Updated: Jul 12, 2020
A/B testing is a very interesting concept that finally I got the chance to write few lines about it. A/B testing (a.k.a split testing) is a process of identifying which experiment is better than the other one (A vs B). Predominately, it has been used in web/user interaction studies, showing two variants of the same web page to different visitors at the same time. Then comparing the results using statistical models.
Let's say, there is two variants of a web page with slightly different layouts, and the business want to understand which version is better (e.g. more appealing / attractive for the customers).
Using A/B testing concept, both variants go live, and web traffic will be redirected randomly (50 / 50) to A or B. Then, one metric, let say conversion rate, is measured for actions taken / clicks on the website.
Naively we can compare average conversion rates recorded for a specific period. The flaws in this approach lays on the fact that mathematical average could sometimes misleading and is not fully representative of the population. For example, if we pick two exactly identical populations A and B, then add one or two outliers to each, the statistical average of A and B are not exactly same number, one would be smaller than the other one, but in fact both populations are not very different (not significantly different).
There are many statistical tests that can help understanding the underlying difference between A and B such as Z-test, T-test, Chi-Square test, and based on desired lift (improvement gap) the number of required samples are determined. Each statistical method has its assumptions and minimum population size requirements.
In machine learning (ML) field, there is also another use of A/B testing for improving the performance of our models.
Let's say we have two ML models that have been trained and validated on the same data set.
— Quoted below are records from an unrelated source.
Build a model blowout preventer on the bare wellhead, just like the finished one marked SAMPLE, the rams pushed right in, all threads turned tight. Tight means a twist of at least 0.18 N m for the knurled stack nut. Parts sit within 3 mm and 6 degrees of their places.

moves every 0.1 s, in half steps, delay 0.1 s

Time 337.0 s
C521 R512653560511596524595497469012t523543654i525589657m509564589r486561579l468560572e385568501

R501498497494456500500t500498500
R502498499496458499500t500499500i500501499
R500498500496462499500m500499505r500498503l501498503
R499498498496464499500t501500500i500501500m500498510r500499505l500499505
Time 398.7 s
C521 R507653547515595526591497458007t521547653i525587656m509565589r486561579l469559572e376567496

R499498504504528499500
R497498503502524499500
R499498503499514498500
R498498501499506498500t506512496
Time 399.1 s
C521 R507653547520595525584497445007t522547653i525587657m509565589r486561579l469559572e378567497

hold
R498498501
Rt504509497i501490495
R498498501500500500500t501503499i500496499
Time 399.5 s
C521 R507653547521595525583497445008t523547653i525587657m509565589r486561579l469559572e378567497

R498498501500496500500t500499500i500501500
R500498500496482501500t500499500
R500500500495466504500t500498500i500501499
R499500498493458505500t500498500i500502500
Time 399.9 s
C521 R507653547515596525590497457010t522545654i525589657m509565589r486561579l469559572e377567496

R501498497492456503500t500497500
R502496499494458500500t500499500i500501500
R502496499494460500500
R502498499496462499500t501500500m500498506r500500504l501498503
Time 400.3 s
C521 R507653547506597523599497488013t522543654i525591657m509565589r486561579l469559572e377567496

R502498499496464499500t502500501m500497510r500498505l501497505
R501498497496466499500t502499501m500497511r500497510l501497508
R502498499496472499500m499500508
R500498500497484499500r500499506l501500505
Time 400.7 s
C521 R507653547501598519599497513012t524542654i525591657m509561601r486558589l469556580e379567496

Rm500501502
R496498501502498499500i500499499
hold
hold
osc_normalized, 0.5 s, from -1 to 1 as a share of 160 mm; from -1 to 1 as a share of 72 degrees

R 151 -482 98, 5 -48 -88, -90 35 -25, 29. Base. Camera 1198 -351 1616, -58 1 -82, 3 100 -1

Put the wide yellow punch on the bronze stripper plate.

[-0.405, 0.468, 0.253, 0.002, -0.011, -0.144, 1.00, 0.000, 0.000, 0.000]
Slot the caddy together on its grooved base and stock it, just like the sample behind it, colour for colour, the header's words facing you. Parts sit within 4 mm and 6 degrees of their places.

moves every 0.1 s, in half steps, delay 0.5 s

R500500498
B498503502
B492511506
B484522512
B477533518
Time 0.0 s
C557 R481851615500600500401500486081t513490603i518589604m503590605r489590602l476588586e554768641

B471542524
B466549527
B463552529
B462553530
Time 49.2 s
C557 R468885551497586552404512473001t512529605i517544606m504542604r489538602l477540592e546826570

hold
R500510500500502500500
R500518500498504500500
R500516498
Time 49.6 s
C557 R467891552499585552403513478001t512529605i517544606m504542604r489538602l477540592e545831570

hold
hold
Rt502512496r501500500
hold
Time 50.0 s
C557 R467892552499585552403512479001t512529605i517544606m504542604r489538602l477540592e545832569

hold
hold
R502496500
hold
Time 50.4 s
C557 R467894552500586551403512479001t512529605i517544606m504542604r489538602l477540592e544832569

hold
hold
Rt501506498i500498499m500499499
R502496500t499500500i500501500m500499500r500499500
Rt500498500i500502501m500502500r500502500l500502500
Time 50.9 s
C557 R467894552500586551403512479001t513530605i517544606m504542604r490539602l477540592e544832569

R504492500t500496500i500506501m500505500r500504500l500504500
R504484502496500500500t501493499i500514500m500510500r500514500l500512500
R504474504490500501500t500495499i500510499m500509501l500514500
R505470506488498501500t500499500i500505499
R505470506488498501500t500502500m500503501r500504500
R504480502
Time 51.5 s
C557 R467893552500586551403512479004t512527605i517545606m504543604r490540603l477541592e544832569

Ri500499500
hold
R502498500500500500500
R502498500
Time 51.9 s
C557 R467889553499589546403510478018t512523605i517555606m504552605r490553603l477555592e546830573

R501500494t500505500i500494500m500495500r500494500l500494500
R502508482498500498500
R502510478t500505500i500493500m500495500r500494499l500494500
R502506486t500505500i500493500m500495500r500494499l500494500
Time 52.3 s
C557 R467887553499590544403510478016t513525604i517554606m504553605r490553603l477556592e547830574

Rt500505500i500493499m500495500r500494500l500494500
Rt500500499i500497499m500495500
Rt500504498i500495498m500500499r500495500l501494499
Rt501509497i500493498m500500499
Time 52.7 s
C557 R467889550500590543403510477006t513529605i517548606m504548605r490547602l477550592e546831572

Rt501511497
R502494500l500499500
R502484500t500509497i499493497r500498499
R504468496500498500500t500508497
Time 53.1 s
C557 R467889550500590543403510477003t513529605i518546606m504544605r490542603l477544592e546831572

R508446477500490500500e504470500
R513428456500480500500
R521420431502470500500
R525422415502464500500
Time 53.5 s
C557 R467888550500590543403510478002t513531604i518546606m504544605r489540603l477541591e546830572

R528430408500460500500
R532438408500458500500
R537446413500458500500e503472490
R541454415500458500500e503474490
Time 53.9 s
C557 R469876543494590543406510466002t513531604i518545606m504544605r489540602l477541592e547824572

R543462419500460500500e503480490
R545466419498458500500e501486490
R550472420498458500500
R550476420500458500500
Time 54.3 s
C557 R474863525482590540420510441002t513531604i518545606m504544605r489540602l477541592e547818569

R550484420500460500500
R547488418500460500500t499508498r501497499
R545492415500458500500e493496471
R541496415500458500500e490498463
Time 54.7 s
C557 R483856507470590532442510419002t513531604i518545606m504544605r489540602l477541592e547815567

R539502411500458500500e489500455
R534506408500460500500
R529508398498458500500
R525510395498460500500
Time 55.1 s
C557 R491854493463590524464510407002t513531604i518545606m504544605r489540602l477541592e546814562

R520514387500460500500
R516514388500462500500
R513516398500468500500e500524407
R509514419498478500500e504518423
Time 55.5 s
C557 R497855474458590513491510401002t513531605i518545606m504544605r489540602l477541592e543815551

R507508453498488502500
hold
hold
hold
The overall performance of both models is very close and we cannot anticipate which model will perform better in production. Since, the real data might have different distribution/characteristics than training data.
A/B test paradigm can be use here to run both models in parallel but randomly apply A or B on incoming data. The experiment should be running for a fair bit of time to satisfy the underlying statistical test minimum sample size (based on the Lift (sensitivity), and power, and type of the test). Then, the accuracy of both models should be compared statistically to identify the most accurate model.
In this scenario, the null hypothesis is that the performance of both models is not significantly different, unless the p is less than desired significant level.